Ja, z niecierpliwością czekałam na starcie tytanów inteligencji, dowcipu, ironii, finezji językowej czyli Jerzego Bralczyka i Michała Ogórka. Autorzy rozmawiali o książce „Kiełbasa i sznurek”. Znawcy języka polskiego uraczyli publikę porządną dawką śmiechu i rzeczowych informacji. Wystąpienie zachęciło wielu widzów do kupienia lektury pełnej wdzięcznych dygresji, anegdot, aluzji do naszych czasów.
Z żalem opuszczałam Bulwar Nadmorski w Gdyni, gdzie roiło się od stoisk wydawnictw i promocji książkowych. Wydań, których nie można już zdobyć w księgarniach i przede wszystkim autorów chętnych do rozmowy.
Mimo że wydarzenie literackie już dawno za nami, a emocje opadły, to wrażenia są pozytywne. Ciekawie, zabawnie, profesjonalnie i pięknie przygotowane spotkania literackie, zarówno dla najmłodszych jak i tych dojrzałych czytelników. A wszystko to w centrum miasta, które lśni wielkomiejskim szykiem, nowoczesnością, oddycha kulturą i chłodzi morską bryzą. Brawo Gdynia!
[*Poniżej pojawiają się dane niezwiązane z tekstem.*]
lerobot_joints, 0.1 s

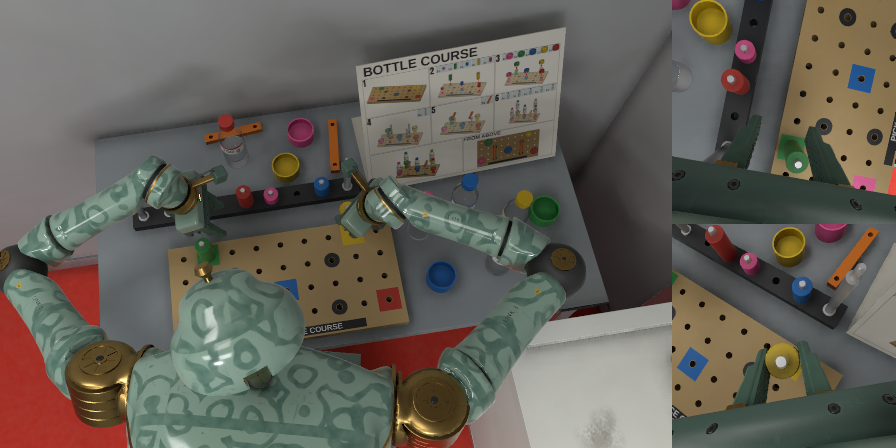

Pozostał mały żal, że tak krótko, że następny plener dopiero za rok….
Na pewno będę!
Tegoroczny, III Nadmorski Plener Czytelniczy odbył się w Gdyni, przy Bulwarze Nadmorskim, w dniach 1-3 sierpnia 2014.
Z postu wynika, że było super. Zazdroszczę! :)Może i mnie uda się na przyszly rok…
Nie chcę ciągle pisać, że cudownie, wspaniale, na wysokim poziomie, TAK BYŁO.
Warto za rok wybrać się osobiście. Polecam!
Ja też muszę być, koniecznie. Tak bardzo zazdroszczę wszystkim, którzy byli obecni 🙂
🙂 🙂
Cieszę się, że promocja czytelnictwa jest tak dobrze zorganizowane na Pomorzu 🙂 Jeszcze w sierpniu następna relacja, tym razem z Sopotu 🙂
Zazdroszczę. Miałam nadzieję, że uda mi się dotrzeć, ale niestety musiałam obejść się smakiem…
Żałuj. Następna taka okazja za rok.
Też zazdroszczę.Ja w tym roku w górach. Tam, gdzie byłam, nie ma nawet stoisk z książkami po okazyjnej cenie… 🙁
W tym roku mi się nie udało, ale może w przyszłym… Choć przyznam, że Sopot radzi sobie jeszcze lepiej.
Zazdroszczę spacerów po górach. Morze wreszcie uda się za rok.
Wiadomo, Sopot 🙂 Przed nami " Literacki Sopot" mam nadzieję, że kompletnie mnie zaskoczy.
Świetna impreza! Byłem i nie żałuję. Ciekawe spotkania z autorami, szczególnie z Janem Nowickim i Marcinem Kydryńskim.
Świetna inicjatywa! Bardzo chętnie wzięłabym udział w takim spotkaniu.